Back to the Stone Age
Article by UK Menon, Co-Editor, Aliran Newsletter, 20 April 2026

Recent threats from US President Donald Trump and Defence Secretary Pete Hegseth vowing to bring Iran “back to the Stone Age” reveal a profound moral hollowness at the centre of current US foreign policy.
Iran’s stinging rejoinder – that it had a flourishing civilisation long before the ancestors of these men had progressed from grunts to articulate speech – is more than a clever historical jab. It is a necessary reminder that technological advancement is not synonymous with civilisational maturity.
But to do so would be to ignore a chilling reality: we are increasingly ruled by men who are no longer anchored in the moral or legal principles developed over millennia.
From the ancient Code of Hammurabi to the establishment of the United Nations and the great treaties that followed, humanity’s greatest evolution has not been in its tools of destruction, but in the collective agreements created to prevent war and protect human life and rights.
The Epstein shadow
In threatening to send Iran back to the Stone Age, Trump and Hegseth reveal that they may already be living there.
The Epstein Papers reveal a depravity that is not without precedent but remains staggering in scope. Epstein’s network allegedly was built on blackmail and coercion, where young girls were victims. The papers reveal a parade of leaders who stood in line to satisfy their lust in what some have called a scale never seen in recent history.

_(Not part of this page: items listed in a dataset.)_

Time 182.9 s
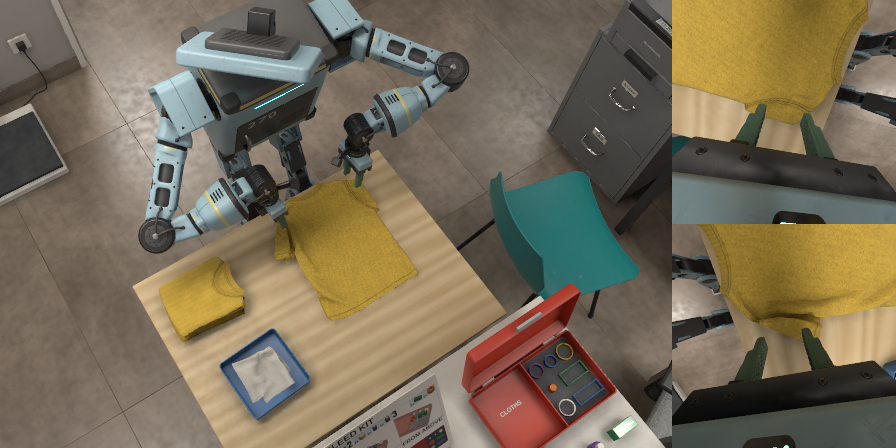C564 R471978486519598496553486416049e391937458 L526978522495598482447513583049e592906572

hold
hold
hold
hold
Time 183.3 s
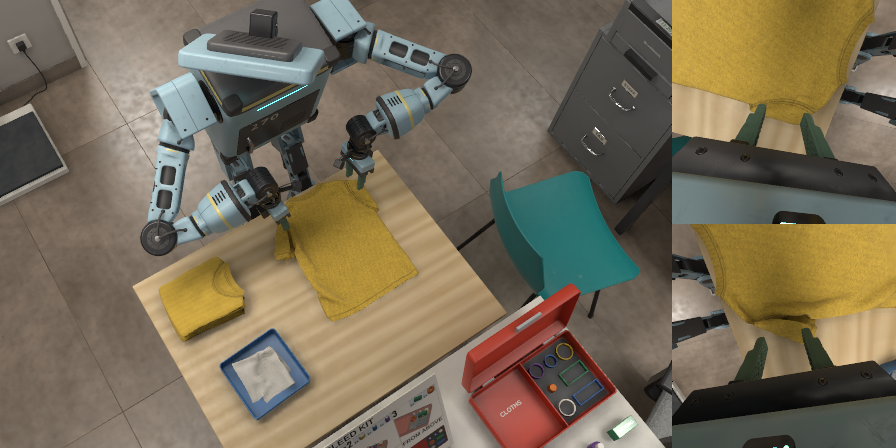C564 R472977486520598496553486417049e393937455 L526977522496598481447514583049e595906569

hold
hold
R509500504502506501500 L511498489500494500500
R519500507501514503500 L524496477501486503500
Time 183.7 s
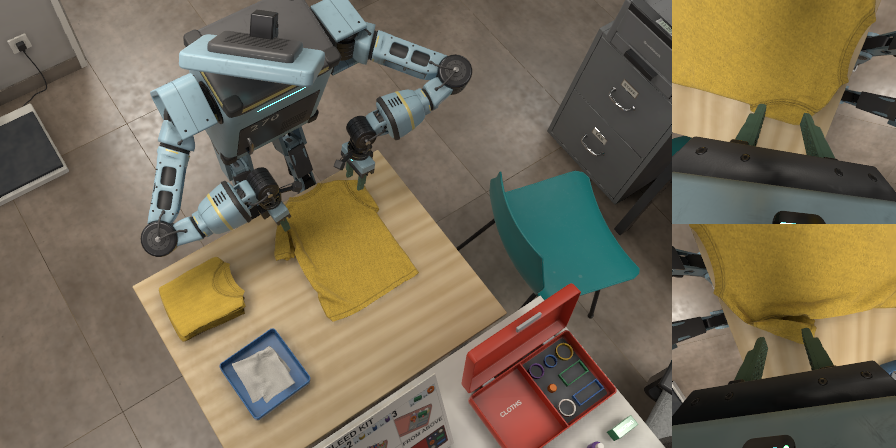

It is only a primitive, savage mind that could have supplied the armaments and stood by watching a genocide of proportions rarely seen before.
Evidence of such depravity is there also in the partnership with the rogue state of Israel, formed to expiate Europe’s Jewish guilt and which through some twisted version of the Stockholm Syndrome seems to have taken a fetish fascination for the murderous actions that were once inflicted on its people.
Civilization's long climb
The Stone Age, spanning roughly 3.3 million years, accounts for over 99% of human history. It was the era that set the foundation for everything we know today. Far from being a time of mere brutishness, it was a period in which humanity began to recognise itself.

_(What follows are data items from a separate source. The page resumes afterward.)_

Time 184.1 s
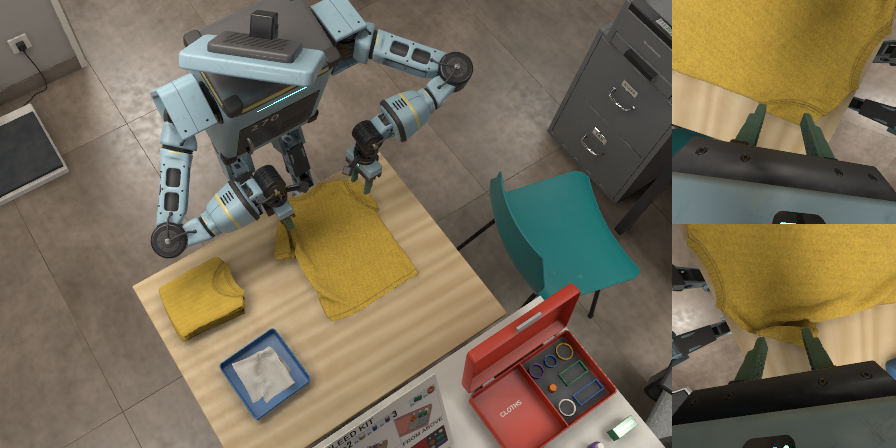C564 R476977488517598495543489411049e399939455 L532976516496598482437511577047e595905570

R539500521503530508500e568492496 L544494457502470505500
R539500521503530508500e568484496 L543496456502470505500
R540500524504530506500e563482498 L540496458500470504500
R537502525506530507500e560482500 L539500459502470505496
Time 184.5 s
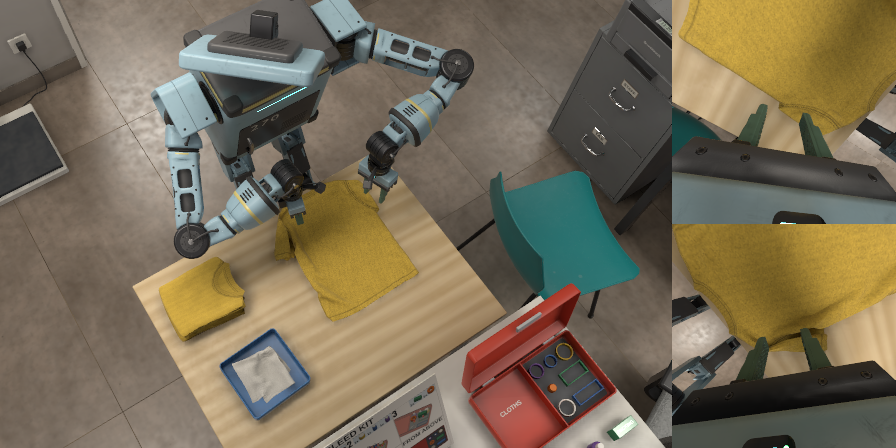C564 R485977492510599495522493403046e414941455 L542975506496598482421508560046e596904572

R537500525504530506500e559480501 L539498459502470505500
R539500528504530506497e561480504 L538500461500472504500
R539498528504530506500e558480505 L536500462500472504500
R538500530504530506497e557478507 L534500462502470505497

As the Iranians pointed out, the eventual transition out of this era was marked by landmarks such as the Cyrus Cylinder – often described as one of the world’s first charters of human rights. While it is a royal proclamation rather than a modern legal document, it advocated for religious freedom and the protection of certain civilian populations.
If a leader two and a half millennia ago could recognise the sanctity of the individual, what does it say of a 21st-Century leader who threatens to dismantle a modern nation’s entire civilian infrastructure?
The answer is clear enough. Such leaders do not consolidate power through might alone but undermine the very moral foundations of civilisation.
The classroom and the bomb
As an educator, I see these developments as a failure of our collective memory. We have veered from the humanistic path that changed our history from a story of endless killing into a quest for peaceful coexistence. Education must be the primary tool to restore these values.
And there lies a danger, too. It is no coincidence that those who threaten to send a civilisation back to the Stone Age are the same people seeking to control universities and other educational institutions.
By defunding major research institutions, dismantling academic freedom through “patriotic” mandates, and targeting progressive curricula, the current US administration seeks to narrow the very minds capable of challenging its worldview.
It is urgent, therefore, to teach our students that civilisation is not a permanent state, but a fragile achievement that requires constant upkeep.
When our leaders use the language of “primitive” eras to justify 21st-Century destruction, they are failing the most basic test of historical literacy: the understanding that our past was a difficult climb toward the light of rights and reason.
The danger signalled in the speeches of Trump and his colleagues is not that any nation will physically revert to the Stone Age. It is that those controlling the world’s most sophisticated weaponry may not have evolved beyond a mindset more primitive than the era they invoke.
We are witnessing a troubling paradox: 21st-century technology wielded by those who think in the oldest terms of all – brute force.
The real 'primitives'
The real “Stone Age” is not a historical epoch defined by flint and bone. It is a condition where power is the only language spoken, and the moral principles embedded in religions and philosophy are cast aside.
If we do not use education to warn our students of these risks, we risk losing not just our civilisation, but our humanity.
Until those in power speak and act at the level of the civilisations they threaten to destroy, it is they, not their targets, who remain the “primitives”.